И обдал густо-спиртовой струей. Тут Аврамов понял, что бывшее его начальство в доску пьяно и держится неимоверным усилием воли.
— По-читай меня, Григорий… — всхлипнул Быков, протянул Аврамову тетрадь. — Почитай и молчи дальше… Как я. Тсс…
Развернулся, пошел на место. Его шатнуло, поволокло к стене. Но он выровнял кукольно-жесткое тельце, дорулил в полуприсяде до кресла и, рухнув в его упругую мякоть, стал умащиваться в ней, обиженно и как-то по-детски кривя лицо. Умостившись, сказал:
— Устал я. А тебя любил. Иди.
К трем утра Аврамов, одолев написанное Быковым, откинулся на спинку стула. Ныло сердце, перед глазами плавали красные круги. Тетрадь жгла руки, и он стал искать место, где бы спрятать ее до утра. Перепрятывал трижды, но каждый раз, покрываясь липкой испариной, доставал и начинал искать новое место. Наконец, измаявшись в постыдном страхе, в омерзении к себе, завернул тетрадь в кусок клеенки, вышел из дома в ночную темень. Ощупью добрел до развалин заброшенного дома и спрятал сверток внутри, под камнями.
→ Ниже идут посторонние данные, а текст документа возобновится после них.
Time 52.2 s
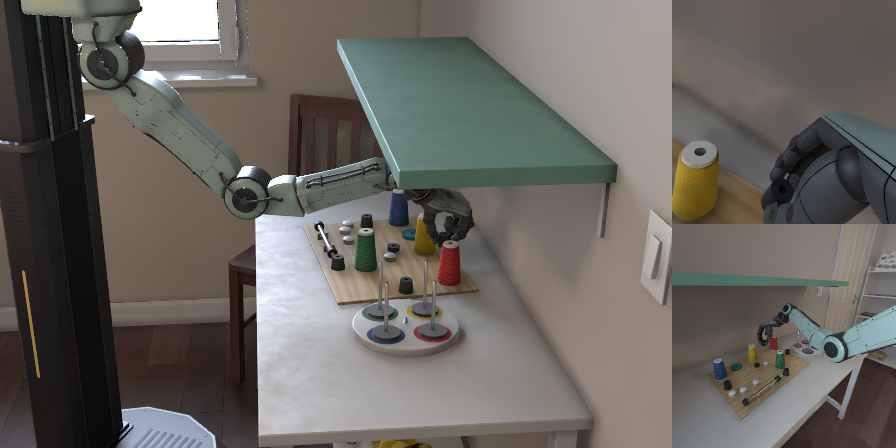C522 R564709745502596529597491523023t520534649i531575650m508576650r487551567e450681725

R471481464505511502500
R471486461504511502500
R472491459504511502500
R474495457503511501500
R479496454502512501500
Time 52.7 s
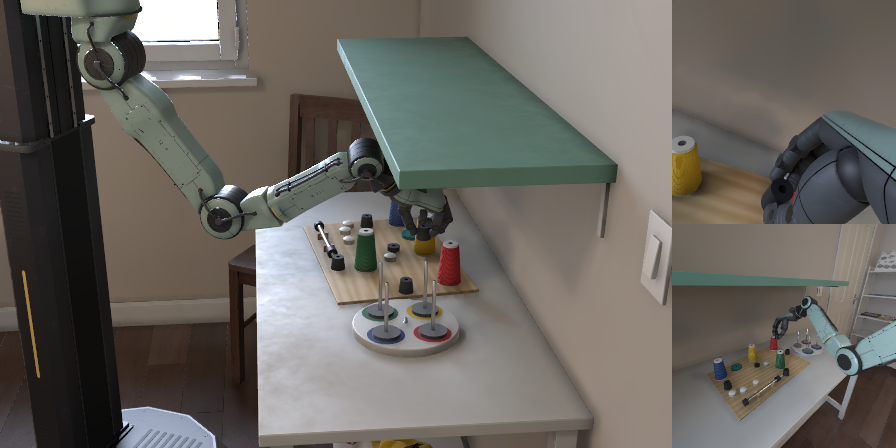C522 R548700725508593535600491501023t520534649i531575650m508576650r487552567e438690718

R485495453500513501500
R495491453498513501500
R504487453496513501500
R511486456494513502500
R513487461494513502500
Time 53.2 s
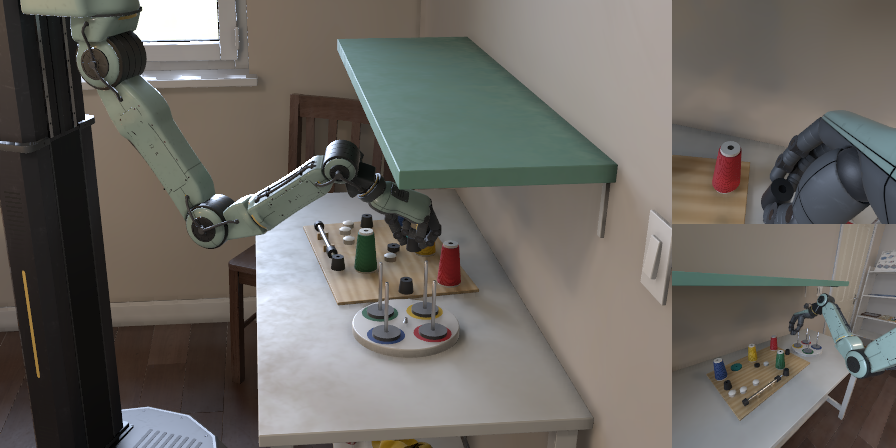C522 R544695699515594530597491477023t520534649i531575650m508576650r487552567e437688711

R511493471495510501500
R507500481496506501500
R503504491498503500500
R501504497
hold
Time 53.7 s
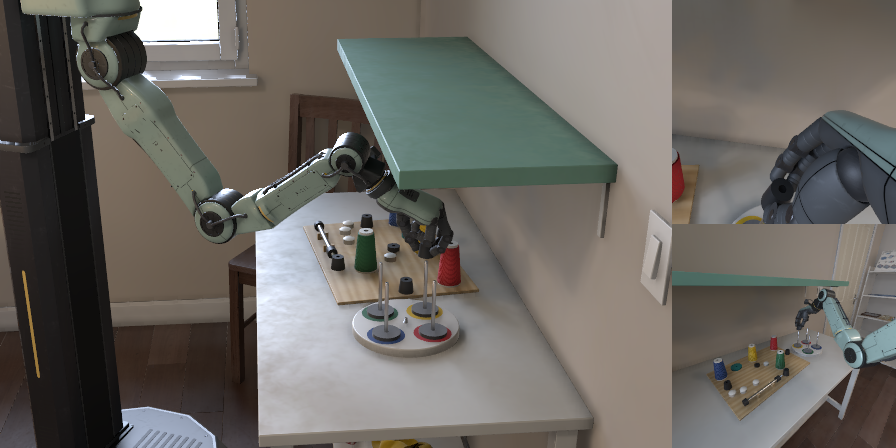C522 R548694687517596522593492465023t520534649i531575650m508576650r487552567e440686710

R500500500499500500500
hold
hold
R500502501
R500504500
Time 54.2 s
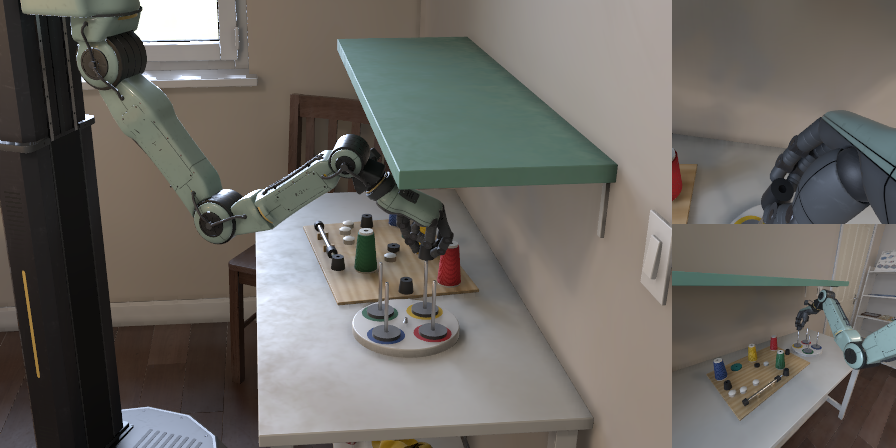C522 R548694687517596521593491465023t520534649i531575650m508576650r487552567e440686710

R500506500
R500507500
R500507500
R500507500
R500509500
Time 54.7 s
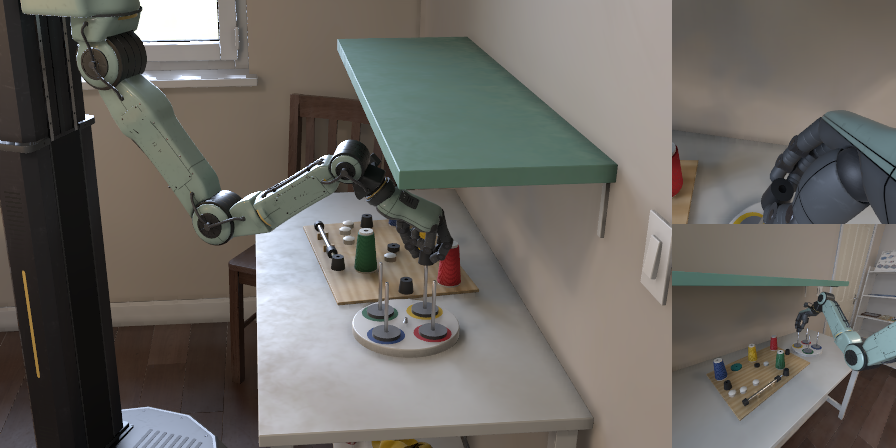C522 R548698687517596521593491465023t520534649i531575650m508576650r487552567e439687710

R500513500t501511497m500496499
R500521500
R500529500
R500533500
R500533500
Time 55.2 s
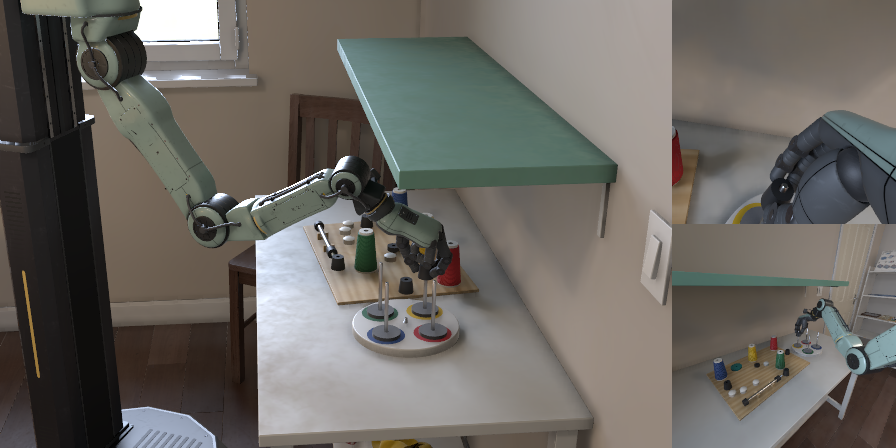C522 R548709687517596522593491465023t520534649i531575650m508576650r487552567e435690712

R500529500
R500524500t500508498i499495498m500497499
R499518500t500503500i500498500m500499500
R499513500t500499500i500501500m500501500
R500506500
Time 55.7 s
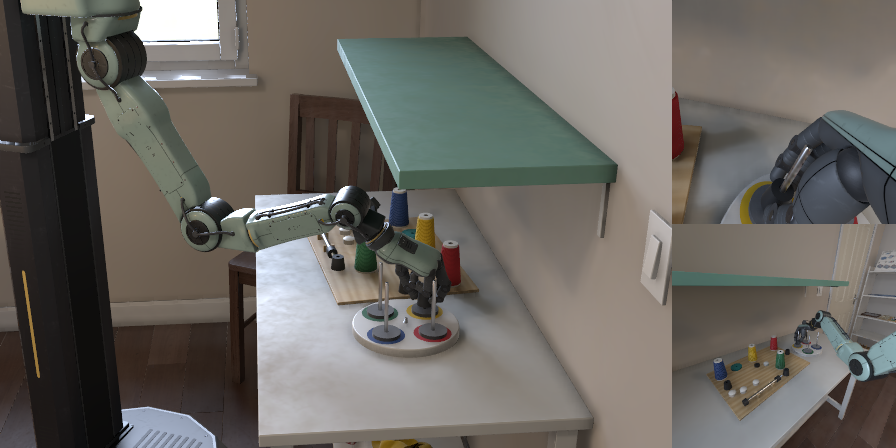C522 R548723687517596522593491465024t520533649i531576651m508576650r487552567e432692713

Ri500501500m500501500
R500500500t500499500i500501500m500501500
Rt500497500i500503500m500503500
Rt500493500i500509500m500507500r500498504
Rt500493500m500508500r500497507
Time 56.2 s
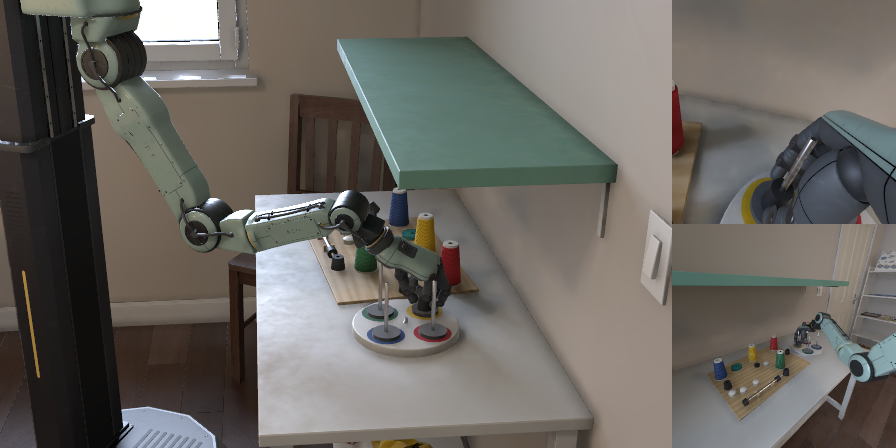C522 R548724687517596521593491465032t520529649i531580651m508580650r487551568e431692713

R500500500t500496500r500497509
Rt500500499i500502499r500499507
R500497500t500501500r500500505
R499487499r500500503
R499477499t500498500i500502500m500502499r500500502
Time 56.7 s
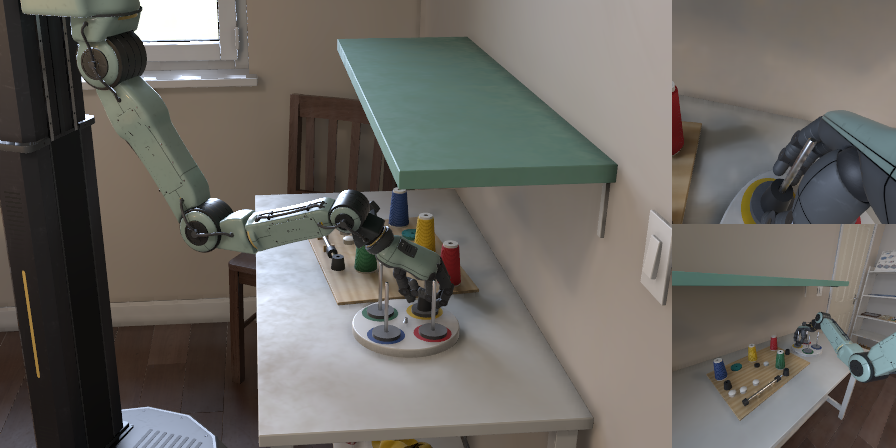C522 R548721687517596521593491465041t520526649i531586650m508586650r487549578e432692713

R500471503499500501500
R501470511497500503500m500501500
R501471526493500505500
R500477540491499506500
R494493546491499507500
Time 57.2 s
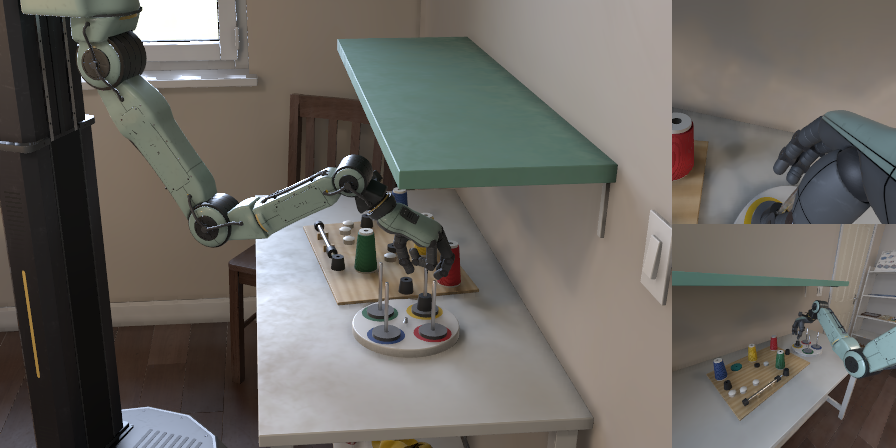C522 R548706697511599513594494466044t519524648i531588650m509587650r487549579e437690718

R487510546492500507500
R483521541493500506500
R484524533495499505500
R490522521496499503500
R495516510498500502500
После похорон Быкова он так и не принес тетрадь в дом, найдя ей укромное место за городом, в лесу. Один только раз извлек и дал на ночь прочесть Ушахову.
«Сегодня в шесть утра расстреляли семь рабочих и одну работницу… по распоряжению нынешнего военного генерал-губернатора Казнакова. Он получил от царя неограниченную власть, а Столыпин телеграфировал ему «действовать беспощадно» (Лодзь, 23 сент. 1907 г. Главному правлению СДКПиЛ. Дзержинский).
Давайте утрем слезы, товарищ Дзержинский, по поводу кончины восьми рабочих и заглянем в Крым 1920 года. Мы помним о восьми. Но Россия рано или поздно напомнит нам о ста тысячах русского белоофицерства, подло уложенных в крымские могилы.
Это вы ведь наделили там «чрезвычайными полномочиями» венгерского Дантеса, председателя Крымского ревкома Белу Куна и мадам Розалию Залкинд (она же Демон, она же Землячка, начальник политотделов 8-й и 13-й армий). Эти двое зазывали сложивших оружие офицеров на регистрацию, а ночами крошили из пулеметов тех, кто поверил ревкому и Советской власти в лице политотделов. Кровь десятков тысяч просачивалась сквозь землю в море. Два матерых интернационалиста сделали Черное море типично русским: красным.